Home Armed Conflict Progressive Development of International Human Rights Law: The Reports of the Independent International Commission of Inquiry on the Syrian Arab Republic

Progressive Development of International Human Rights Law: The Reports of the Independent International Commission of Inquiry on the Syrian Arab Republic

Published on April 13, 2013        Author: 

Tilman Rodenhäuser is a PhD candidate at the Graduate Institute in Geneva.

The crisis in Syria has entered its third year and violence has risen to unprecedented levels. This is not only the case for acts committed by regime forces but also for violence by members of different armed groups fighting the Assad regime. At a time when the situation in Syria was still marked by the crackdown of regime forces on protesters, the Human Rights Council decided in August 2011 to establish a Commission of Inquiry. The Commission is mandated to investigate all alleged violations of international human rights law since March 2011, to establish facts, and to identify perpetrators in order to ensure accountability in the future. Documenting human rights violations at the different stages of the crisis, the Commission of Inquiry made some remarkable findings, particularly on the law applicable to acts of violence committed by opposition forces. First, in a situation where international humanitarian law did not apply because the Commission was unable to establish the existence of an armed conflict, it found that armed groups were bound by human rights obligations constituting peremptory international law. Second, in its recent report of February 2013, the Commission found armed groups in violation of Article 4 of the Optional Protocol to the Convention on the Rights of the Child on the involvement of children in armed conflict.

In the February 2012 report the Commission found that the armed groups operating in Syria at the time were not sufficiently organized to be parties to an armed conflict. Consequently, international humanitarian law did not apply and only human rights law applied with regard to violence in Syria at the time. Most commentators understand human rights law as binding on States and not armed groups, unless the armed groups have quasi-State abilities. In contrast, the Commission explained that, “at a minimum, human rights obligations constituting peremptory international law (ius cogens) bind States, individuals and non-State collective entities, including armed groups. Acts violating ius cogens – for instance, torture or enforced disappearances – can never be justified.” The Commission made this finding without reference to any specific capacity of the armed groups or control over territory. With this finding the Commission entered uncharted waters: until then, UN bodies had only considered non-State actors to have human rights obligations where they exercised de facto control over territory (see the Commission of Inquiry Report on Libya). This conclusion by the Commission is to be commended: in a situation where armed groups challenge State power to an extent that the State is no longer able to protect citizens against human rights violations by this group, international law should not be silent on the obligations of these groups.

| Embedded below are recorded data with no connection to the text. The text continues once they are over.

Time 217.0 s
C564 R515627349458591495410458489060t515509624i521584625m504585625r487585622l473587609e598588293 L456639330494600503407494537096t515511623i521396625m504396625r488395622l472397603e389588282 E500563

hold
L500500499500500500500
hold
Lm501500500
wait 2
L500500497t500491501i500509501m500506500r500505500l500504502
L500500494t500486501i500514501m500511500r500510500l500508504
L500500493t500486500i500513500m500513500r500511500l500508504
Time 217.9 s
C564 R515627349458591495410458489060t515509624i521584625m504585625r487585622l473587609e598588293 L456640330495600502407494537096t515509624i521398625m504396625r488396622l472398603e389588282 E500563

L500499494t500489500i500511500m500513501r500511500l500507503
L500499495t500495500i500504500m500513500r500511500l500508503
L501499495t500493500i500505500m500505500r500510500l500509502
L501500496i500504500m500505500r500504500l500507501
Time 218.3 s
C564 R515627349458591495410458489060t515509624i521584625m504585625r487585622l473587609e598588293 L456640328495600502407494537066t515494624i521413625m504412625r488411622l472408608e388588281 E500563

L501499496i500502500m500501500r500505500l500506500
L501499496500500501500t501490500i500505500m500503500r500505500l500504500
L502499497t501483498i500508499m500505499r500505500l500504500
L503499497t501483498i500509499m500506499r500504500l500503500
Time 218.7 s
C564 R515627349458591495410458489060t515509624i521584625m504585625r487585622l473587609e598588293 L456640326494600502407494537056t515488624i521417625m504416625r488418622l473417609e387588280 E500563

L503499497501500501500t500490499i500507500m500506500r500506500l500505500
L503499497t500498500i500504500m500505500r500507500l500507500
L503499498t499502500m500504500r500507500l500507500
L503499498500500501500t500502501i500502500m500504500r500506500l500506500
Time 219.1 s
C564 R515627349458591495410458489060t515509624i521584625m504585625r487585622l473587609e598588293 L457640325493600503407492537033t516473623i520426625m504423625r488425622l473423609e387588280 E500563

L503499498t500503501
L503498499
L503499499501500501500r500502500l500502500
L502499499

The second progressive finding by the Commission of Inquiry report with regard to human rights law applicable to armed groups is alo interesting. Considering the use of children under the age of 18 in hostilities, in its recent 2013 report the Commission found armed groups in violation of the Optional Protocol to the Convention on the Rights of the Child on the involvement of children in armed conflict. This is surprising. As a treaty between States, the CRC-OPAC can only be signed by States, not by non-State actors. While one could wonder how, then, opposition groups could violate this protocol, the Commission clarified that CRC-OPAC “by its terms applies to non-State actors.“ Scrutiny of the pertinent provision of the protocol would be warranted – but is unfortunately not provided by the Commission.

Art. 4 (1) CRC-OPAC states that “[a]rmed groups that are distinct from the armed forces of a State should not, under any circumstances, recruit or use in hostilities persons under the age of 18 years.” To use the term ‘should’, which is rather suggestive, instead of ‘shall’, which usually expresses the binding character of a rule, indicates that the norm is not creating a legal obligation on armed groups. However, the wording might not be as clear-cut. Andrew Clapham has argued that when addressing an entity not party to the protocol, ‘should’ and ‘shall’ both express an obligation. This interpretation is supported by the formulation that NSAGs should not recruit persons under the age of 18 “under any circumstances”, which suggests a legally binding obligation for non-State armed groups. In addition to these arguments, a look at the travaux préparatoires reveals that States were divided on the question whether this treaty should contain legal obligations for armed groups. In any case, the finding by the Commission of Inquiry lends support to an interpretation that considers non-State armed groups to be bound by the prohibition of recruiting or using in hostilities persons under the age of 18 under Art. 4 (1) CRC-OPAC.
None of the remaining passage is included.